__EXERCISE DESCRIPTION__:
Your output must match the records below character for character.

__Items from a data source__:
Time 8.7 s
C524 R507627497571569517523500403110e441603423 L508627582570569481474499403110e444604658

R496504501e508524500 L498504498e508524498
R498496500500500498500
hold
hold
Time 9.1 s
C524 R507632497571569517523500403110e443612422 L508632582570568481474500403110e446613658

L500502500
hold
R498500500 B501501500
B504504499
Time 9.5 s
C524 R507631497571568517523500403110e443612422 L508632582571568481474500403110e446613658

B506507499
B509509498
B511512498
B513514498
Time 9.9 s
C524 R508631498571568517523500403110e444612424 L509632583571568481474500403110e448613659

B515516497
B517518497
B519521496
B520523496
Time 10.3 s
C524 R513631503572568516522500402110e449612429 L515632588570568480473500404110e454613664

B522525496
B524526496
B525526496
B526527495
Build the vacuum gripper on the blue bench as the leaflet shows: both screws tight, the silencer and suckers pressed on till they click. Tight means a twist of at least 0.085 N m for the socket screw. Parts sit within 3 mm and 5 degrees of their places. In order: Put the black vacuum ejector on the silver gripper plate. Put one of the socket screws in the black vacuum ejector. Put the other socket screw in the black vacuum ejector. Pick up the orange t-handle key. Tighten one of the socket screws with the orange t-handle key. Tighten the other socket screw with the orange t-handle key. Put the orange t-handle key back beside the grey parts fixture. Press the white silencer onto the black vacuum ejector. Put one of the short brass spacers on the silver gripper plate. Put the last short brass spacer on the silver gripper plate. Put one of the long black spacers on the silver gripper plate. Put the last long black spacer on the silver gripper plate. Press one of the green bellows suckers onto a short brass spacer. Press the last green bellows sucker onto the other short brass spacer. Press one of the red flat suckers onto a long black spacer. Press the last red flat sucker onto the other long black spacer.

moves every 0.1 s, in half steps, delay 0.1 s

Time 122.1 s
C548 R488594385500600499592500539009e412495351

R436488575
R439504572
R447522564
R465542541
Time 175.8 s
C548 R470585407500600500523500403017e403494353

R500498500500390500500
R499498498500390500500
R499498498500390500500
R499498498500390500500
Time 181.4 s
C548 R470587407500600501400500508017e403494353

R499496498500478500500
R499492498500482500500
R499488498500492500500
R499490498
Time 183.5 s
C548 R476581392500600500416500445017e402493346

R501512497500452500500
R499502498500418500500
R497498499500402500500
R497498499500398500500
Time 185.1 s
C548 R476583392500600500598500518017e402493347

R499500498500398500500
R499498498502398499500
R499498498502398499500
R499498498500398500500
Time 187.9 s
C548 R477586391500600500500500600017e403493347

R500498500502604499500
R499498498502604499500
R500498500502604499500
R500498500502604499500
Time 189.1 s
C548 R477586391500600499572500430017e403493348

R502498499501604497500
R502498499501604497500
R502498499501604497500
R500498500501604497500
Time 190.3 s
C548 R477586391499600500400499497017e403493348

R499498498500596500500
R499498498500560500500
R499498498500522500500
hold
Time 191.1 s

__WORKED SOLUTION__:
Time 8.7 s
C524 R507627497571569517523500403110e441603423 L508627582570569481474499403110e444604658

R496504501e508524500 L498504498e508524498
R498496500500500498500
hold
hold
Time 9.1 s
C524 R507632497571569517523500403110e443612422 L508632582570568481474500403110e446613658

L500502500
hold
R498500500 B501501500
B504504499
Time 9.5 s
C524 R507631497571568517523500403110e443612422 L508632582571568481474500403110e446613658

B506507499
B509509498
B511512498
B513514498
Time 9.9 s
C524 R508631498571568517523500403110e444612424 L509632583571568481474500403110e448613659

B515516497
B517518497
B519521496
B520523496
Time 10.3 s
C524 R513631503572568516522500402110e449612429 L515632588570568480473500404110e454613664

B522525496
B524526496
B525526496
B526527495
Build the vacuum gripper on the blue bench as the leaflet shows: both screws tight, the silencer and suckers pressed on till they click. Tight means a twist of at least 0.085 N m for the socket screw. Parts sit within 3 mm and 5 degrees of their places. In order: Put the black vacuum ejector on the silver gripper plate. Put one of the socket screws in the black vacuum ejector. Put the other socket screw in the black vacuum ejector. Pick up the orange t-handle key. Tighten one of the socket screws with the orange t-handle key. Tighten the other socket screw with the orange t-handle key. Put the orange t-handle key back beside the grey parts fixture. Press the white silencer onto the black vacuum ejector. Put one of the short brass spacers on the silver gripper plate. Put the last short brass spacer on the silver gripper plate. Put one of the long black spacers on the silver gripper plate. Put the last long black spacer on the silver gripper plate. Press one of the green bellows suckers onto a short brass spacer. Press the last green bellows sucker onto the other short brass spacer. Press one of the red flat suckers onto a long black spacer. Press the last red flat sucker onto the other long black spacer.

moves every 0.1 s, in half steps, delay 0.1 s

Time 122.1 s
C548 R488594385500600499592500539009e412495351

R436488575
R439504572
R447522564
R465542541
Time 175.8 s
C548 R470585407500600500523500403017e403494353

R500498500500390500500
R499498498500390500500
R499498498500390500500
R499498498500390500500
Time 181.4 s
C548 R470587407500600501400500508017e403494353

R499496498500478500500
R499492498500482500500
R499488498500492500500
R499490498
Time 183.5 s
C548 R476581392500600500416500445017e402493346

R501512497500452500500
R499502498500418500500
R497498499500402500500
R497498499500398500500
Time 185.1 s
C548 R476583392500600500598500518017e402493347

R499500498500398500500
R499498498502398499500
R499498498502398499500
R499498498500398500500
Time 187.9 s
C548 R477586391500600500500500600017e403493347

R500498500502604499500
R499498498502604499500
R500498500502604499500
R500498500502604499500
Time 189.1 s
C548 R477586391500600499572500430017e403493348

R502498499501604497500
R502498499501604497500
R502498499501604497500
R500498500501604497500
Time 190.3 s
C548 R477586391499600500400499497017e403493348

R499498498500596500500
R499498498500560500500
R499498498500522500500
hold
Time 191.1 s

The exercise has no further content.